Since she was a part of me, mine, mu, that assumption of sticky fingers, I had to bring her in. We had gone to school together, PS 12 on 63rd across from Central Park. As kids, we flew paper planes there during recess. Our teacher was too busy collecting varieties of leaf and butterfly. In the shade of elm, she moved like a cat, had that sad glint in her eyes of a girl not afraid to be anything. “You're going to be a bird someday,” I said, watching the paper plane float above us. “But with no wings,” she added, dancing in circles like some mad Nijinsky. She stole my virginity without ever touching me. By the time I graduated the Police Academy, no victim could move me.
Years later she became the infamous Cat Girl, connoisseur of what diamond-shaped love belonged to others: Marquise, Emerald, Radiant, Pear, Asscher, 24 Carat and beyond. She ripped off the Tiffany Porcelain ladies who resembled their manicured poodles. In her apartment paid for by another ill-fated lover, I imagined her dancing to Stravinsky's Capriccio for piano, or collapsing to the floor practicing her graceful cat death. Across town, in a precinct of weak walls, I was promoted to junior detective.

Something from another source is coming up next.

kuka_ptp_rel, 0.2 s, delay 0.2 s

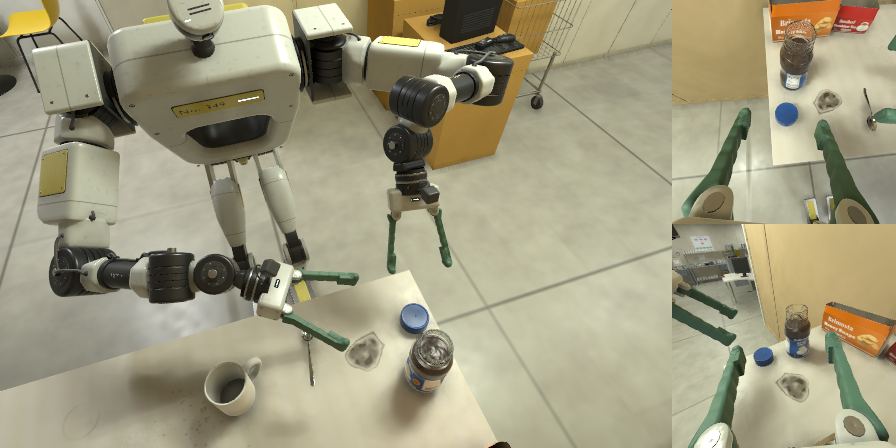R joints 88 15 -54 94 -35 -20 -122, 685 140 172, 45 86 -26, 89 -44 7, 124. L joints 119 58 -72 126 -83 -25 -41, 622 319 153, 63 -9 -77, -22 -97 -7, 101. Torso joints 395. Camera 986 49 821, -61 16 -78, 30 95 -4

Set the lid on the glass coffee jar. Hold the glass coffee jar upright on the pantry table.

I chased her through open windows, across floors with glass walls, up and down Soho's side streets, a no go in Noho. In Chinatown, she vanished through crowds of serious-looking women, shoulder to shoulder. In skyscrapers, she disappeared through elevator cars perfectly timed and my timing was always too hard-boiled egg logical. At night, I fingered my torn pillow and imagined holding the fur of some jaguarondi jumping building to smoking building, and in my dreams a witch changed me into a white cat. In others, I drank Cat Girl's blood, the only thing that could cure my St. Anthony's fire.
She had become the rage of fashion society, of young girls tired of A.M. radio's divas. It became chic to dress in black leather, gold hoop earrings, a vampish hand of black eyeliner, to pose with one hand on hip, the other against a graffiti-raped wall, that incredibly over-dramatic smirk that said Am I fuckable or what?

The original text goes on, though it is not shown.